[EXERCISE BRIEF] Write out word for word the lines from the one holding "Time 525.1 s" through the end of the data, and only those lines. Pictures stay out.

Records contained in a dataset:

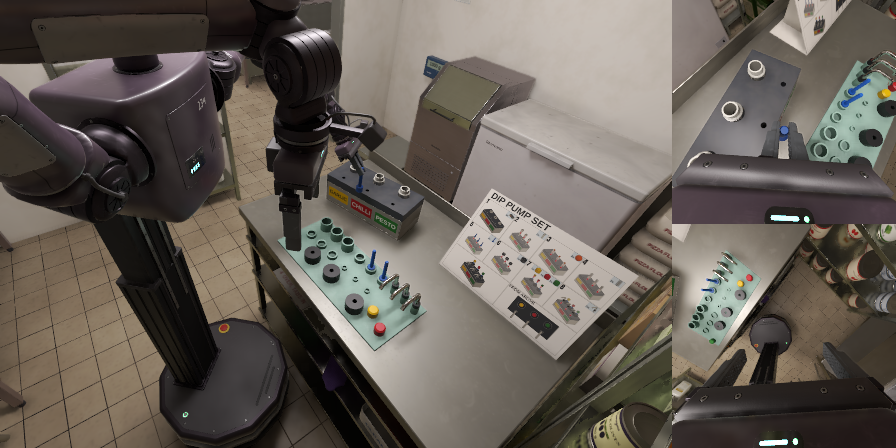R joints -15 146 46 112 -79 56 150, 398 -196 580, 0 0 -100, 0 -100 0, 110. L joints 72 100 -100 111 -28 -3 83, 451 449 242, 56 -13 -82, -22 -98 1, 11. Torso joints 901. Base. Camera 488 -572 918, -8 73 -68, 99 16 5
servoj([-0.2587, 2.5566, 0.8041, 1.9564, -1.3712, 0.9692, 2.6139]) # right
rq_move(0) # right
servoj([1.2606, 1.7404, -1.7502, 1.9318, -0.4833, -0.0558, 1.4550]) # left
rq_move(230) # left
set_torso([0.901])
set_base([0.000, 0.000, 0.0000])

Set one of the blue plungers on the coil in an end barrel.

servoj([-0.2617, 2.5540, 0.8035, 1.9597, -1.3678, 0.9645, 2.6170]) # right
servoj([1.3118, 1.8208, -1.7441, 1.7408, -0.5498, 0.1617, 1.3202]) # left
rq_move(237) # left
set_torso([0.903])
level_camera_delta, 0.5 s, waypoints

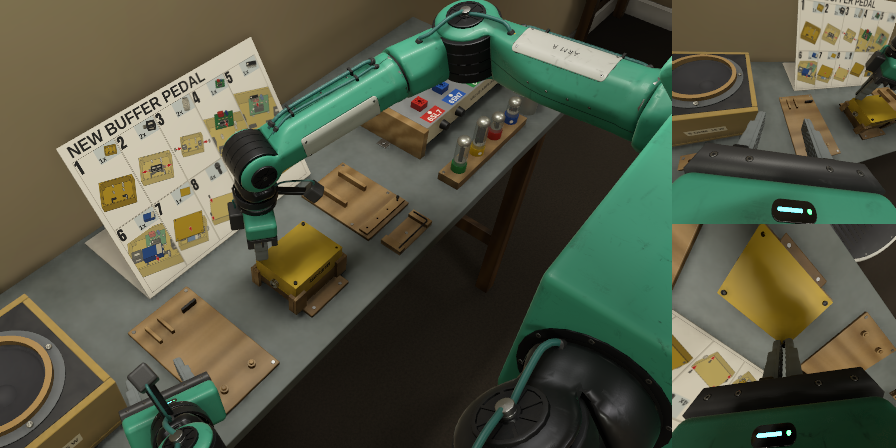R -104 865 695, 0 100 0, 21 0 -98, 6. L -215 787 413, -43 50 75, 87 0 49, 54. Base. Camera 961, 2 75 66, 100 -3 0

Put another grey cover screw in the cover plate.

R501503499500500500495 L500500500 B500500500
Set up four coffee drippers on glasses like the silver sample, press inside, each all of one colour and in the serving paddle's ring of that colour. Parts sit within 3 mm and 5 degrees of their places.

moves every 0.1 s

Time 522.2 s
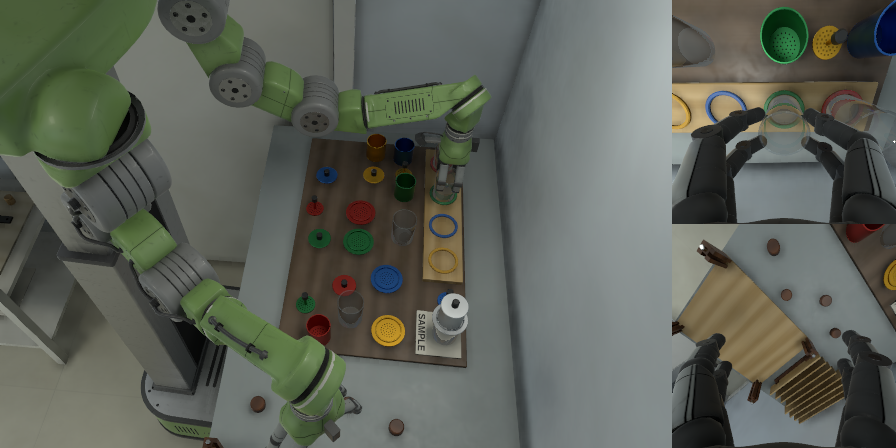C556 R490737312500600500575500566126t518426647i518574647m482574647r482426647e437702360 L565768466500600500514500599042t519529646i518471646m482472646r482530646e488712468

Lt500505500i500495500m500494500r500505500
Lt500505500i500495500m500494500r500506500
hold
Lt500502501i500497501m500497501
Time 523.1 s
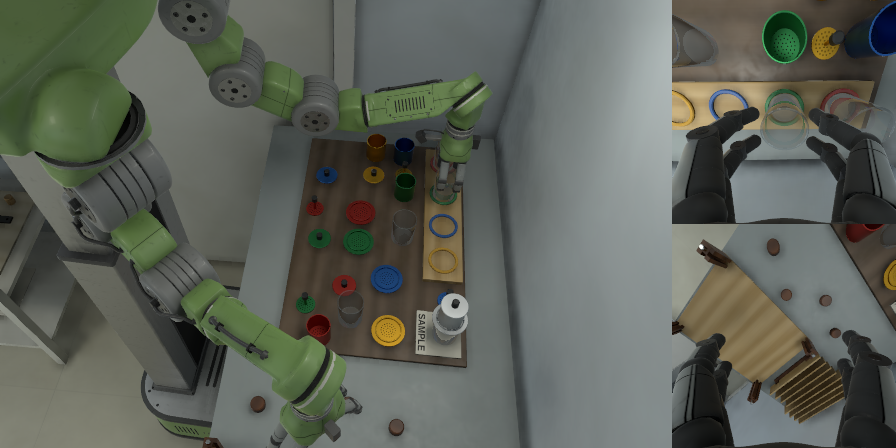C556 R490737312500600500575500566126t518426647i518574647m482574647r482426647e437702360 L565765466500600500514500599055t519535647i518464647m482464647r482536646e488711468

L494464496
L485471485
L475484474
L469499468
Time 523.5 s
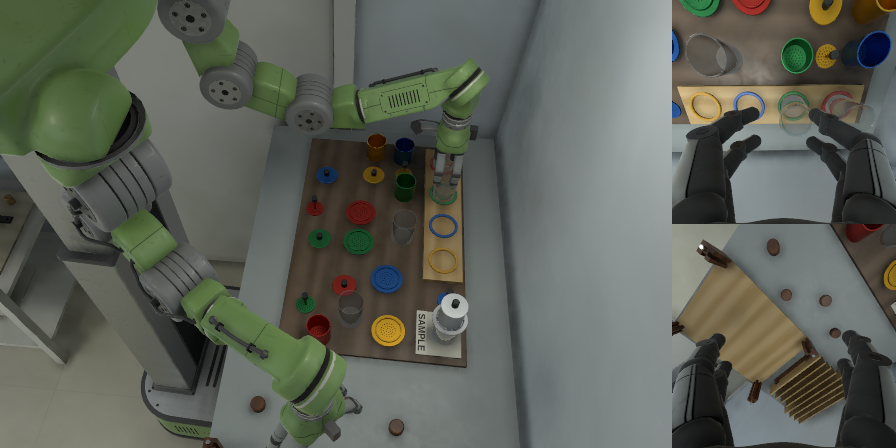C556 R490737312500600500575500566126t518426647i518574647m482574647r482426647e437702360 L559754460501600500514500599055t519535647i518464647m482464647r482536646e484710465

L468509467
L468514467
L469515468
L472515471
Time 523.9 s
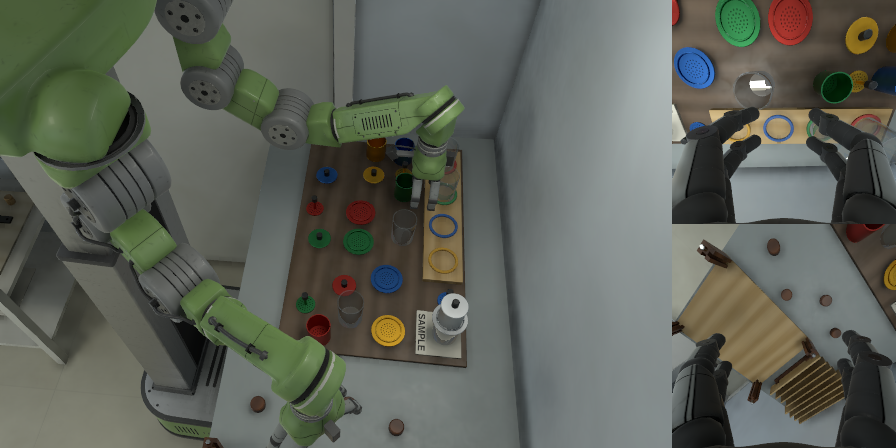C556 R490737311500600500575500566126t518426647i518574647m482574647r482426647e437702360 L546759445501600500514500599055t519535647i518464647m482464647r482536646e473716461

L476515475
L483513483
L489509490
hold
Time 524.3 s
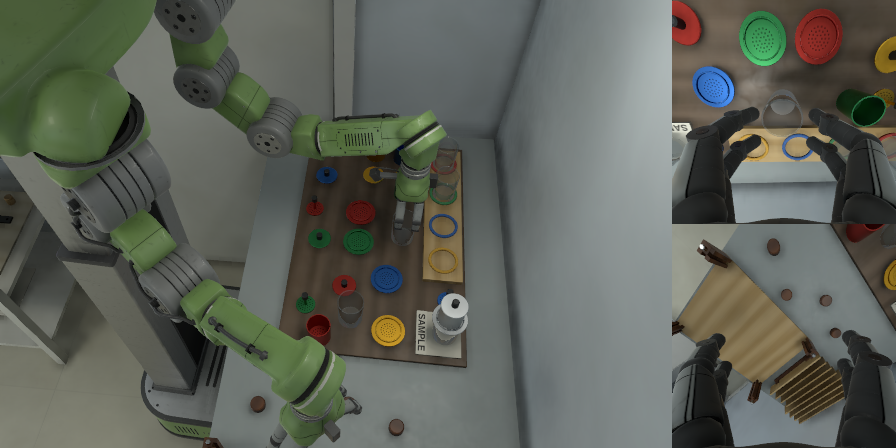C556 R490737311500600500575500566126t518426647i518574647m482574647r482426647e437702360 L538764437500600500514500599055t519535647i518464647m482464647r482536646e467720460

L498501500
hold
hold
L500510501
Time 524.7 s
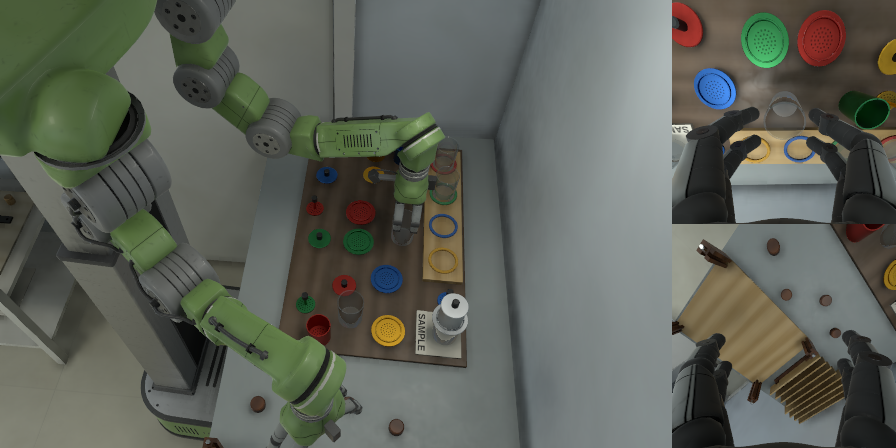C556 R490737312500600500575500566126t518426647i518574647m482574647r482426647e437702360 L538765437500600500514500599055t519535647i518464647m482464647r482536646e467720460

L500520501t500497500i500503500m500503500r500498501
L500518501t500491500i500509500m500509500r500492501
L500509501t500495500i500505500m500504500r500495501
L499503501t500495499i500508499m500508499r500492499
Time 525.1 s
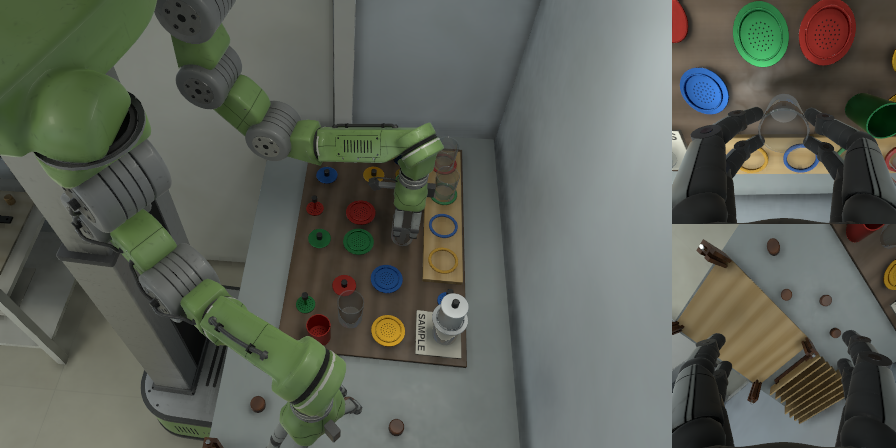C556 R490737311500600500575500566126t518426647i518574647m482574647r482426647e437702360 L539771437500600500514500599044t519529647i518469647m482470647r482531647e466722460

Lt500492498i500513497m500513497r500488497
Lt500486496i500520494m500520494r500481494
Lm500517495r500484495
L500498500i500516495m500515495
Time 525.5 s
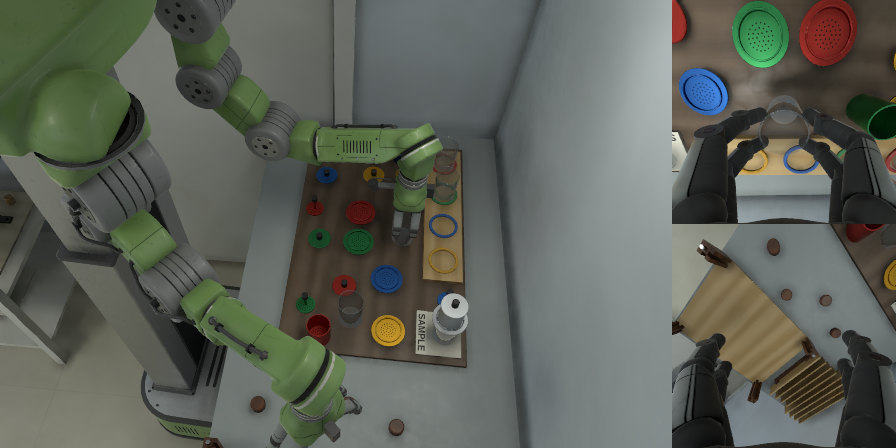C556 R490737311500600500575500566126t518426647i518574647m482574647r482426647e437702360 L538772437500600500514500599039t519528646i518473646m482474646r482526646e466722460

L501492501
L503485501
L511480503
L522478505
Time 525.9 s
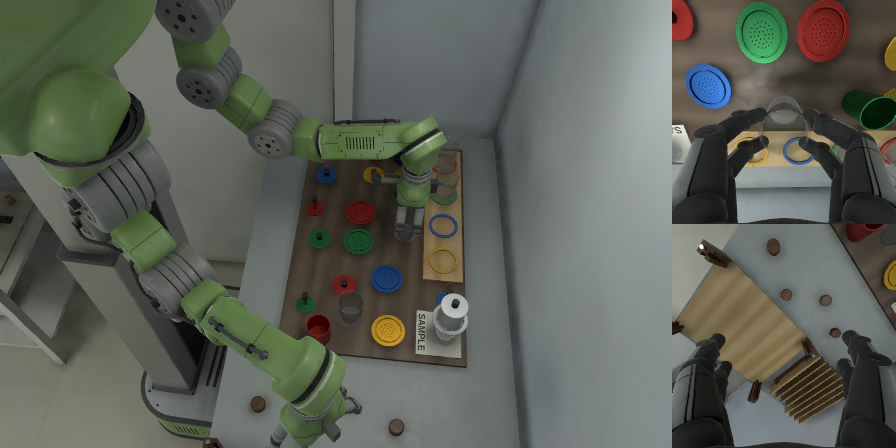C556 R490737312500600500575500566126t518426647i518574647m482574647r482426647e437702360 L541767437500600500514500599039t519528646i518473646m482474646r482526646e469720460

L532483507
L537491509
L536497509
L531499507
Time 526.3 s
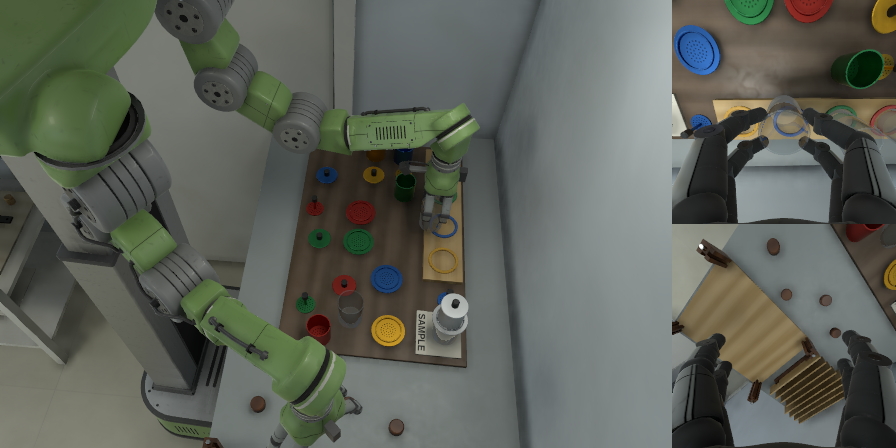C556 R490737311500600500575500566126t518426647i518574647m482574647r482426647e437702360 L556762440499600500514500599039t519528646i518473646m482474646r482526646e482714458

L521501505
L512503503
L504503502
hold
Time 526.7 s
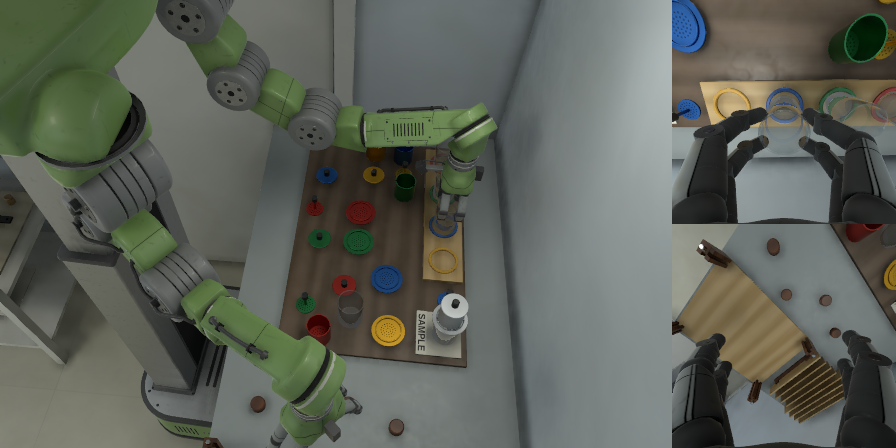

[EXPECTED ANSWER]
Time 525.1 s
C556 R490737311500600500575500566126t518426647i518574647m482574647r482426647e437702360 L539771437500600500514500599044t519529647i518469647m482470647r482531647e466722460

Lt500492498i500513497m500513497r500488497
Lt500486496i500520494m500520494r500481494
Lm500517495r500484495
L500498500i500516495m500515495
Time 525.5 s
C556 R490737311500600500575500566126t518426647i518574647m482574647r482426647e437702360 L538772437500600500514500599039t519528646i518473646m482474646r482526646e466722460

L501492501
L503485501
L511480503
L522478505
Time 525.9 s
C556 R490737312500600500575500566126t518426647i518574647m482574647r482426647e437702360 L541767437500600500514500599039t519528646i518473646m482474646r482526646e469720460

L532483507
L537491509
L536497509
L531499507
Time 526.3 s
C556 R490737311500600500575500566126t518426647i518574647m482574647r482426647e437702360 L556762440499600500514500599039t519528646i518473646m482474646r482526646e482714458

L521501505
L512503503
L504503502
hold
Time 526.7 s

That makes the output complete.